Tadeu estava enlouquecido com a tese de mestrado. Quanto mais lia a respeito do tema, mais sua pesquisa aumentava, e encontrava outro viés, e mais outro, e mais outro... Resolveu ligar para seu orientador.
- Alô!
- Professor? É o Tadeu.
- Tudo bem?
- Tudo. E com o senhor?
- Tava. Até você me chamar de senhor. Já te falei.
- Foi mal. Bom, eu tava querendo perguntar se o senhor... ou melhor, se você tem mais algum material ou alguma fonte que possa me ajudar lá na tese. Tô ficando meio perdido.
- Tá tendo dificuldade de cercar o tema, né?
- É. É bem por aí.
- Por que você não vem até a minha casa. Talvez você encontre alguma coisa na minha biblioteca.
- Não quero te atrapalhar.
- Imagina. Mi casa, su casa.
Tadeu achou meio estranho o tipo de ajuda oferecida pelo professor. Mas não estava em condições de julgar nenhum tipo de auxílio. Muito menos estava em posição de recusar qualquer coisa que fosse. Juntou suas coisas na mochila e foi para a casa de seu orientador.
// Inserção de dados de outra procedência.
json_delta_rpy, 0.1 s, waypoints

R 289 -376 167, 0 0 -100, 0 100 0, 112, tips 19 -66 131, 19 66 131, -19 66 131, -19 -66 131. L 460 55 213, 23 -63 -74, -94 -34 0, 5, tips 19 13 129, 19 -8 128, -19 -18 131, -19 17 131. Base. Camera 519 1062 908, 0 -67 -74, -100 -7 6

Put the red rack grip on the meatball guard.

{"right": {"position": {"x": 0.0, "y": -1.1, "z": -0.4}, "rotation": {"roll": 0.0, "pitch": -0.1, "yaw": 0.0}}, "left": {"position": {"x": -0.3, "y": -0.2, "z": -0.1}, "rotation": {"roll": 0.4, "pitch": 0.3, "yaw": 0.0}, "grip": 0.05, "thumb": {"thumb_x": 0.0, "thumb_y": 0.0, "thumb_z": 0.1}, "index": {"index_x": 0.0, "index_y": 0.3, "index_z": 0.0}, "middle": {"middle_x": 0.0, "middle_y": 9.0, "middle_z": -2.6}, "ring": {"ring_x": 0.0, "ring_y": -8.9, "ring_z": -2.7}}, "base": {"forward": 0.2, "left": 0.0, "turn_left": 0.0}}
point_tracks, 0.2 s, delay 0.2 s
Tadeu já havia estado ali em outras ocasiões. Uma vez para receber orientações, quando o professor tinha estado doente e tinha se ausentado da universidade por algumas semanas. Em outras duas ocasiões, havia estado lá para duas festas organizadas pelo professor. No entanto, nunca havia entrado na tal biblioteca. Nem mesmo sabia que ela existia. Sempre imaginava que o professor tivesse um enorme acervo de livros na área, mas nunca algo tão amplo que pudesse ser chamado de biblioteca.
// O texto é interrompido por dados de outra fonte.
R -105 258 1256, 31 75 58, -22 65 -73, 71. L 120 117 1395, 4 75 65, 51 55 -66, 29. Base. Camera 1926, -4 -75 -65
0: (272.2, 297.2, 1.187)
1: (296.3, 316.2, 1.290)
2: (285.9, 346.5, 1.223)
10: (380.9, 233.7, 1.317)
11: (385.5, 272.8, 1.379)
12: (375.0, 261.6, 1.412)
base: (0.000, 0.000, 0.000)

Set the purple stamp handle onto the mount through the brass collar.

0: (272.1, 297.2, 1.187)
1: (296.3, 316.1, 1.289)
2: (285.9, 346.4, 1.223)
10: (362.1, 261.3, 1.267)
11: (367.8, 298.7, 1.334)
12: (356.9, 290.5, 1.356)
A casa era bem grande e arejada. A porta de entrada dava para uma sala de estar enorme com um sofá em "L" e vários outros móveis. Uma televisão de plasma coroava a decoração. O professor o recebeu na sala. Vestia apenas um robe e tinha uma taça de vinho branco nas mãos. Tadeu achou um pouco estranho, mas pensou, bom, é domingo e o pobre homem também é filho de Deus.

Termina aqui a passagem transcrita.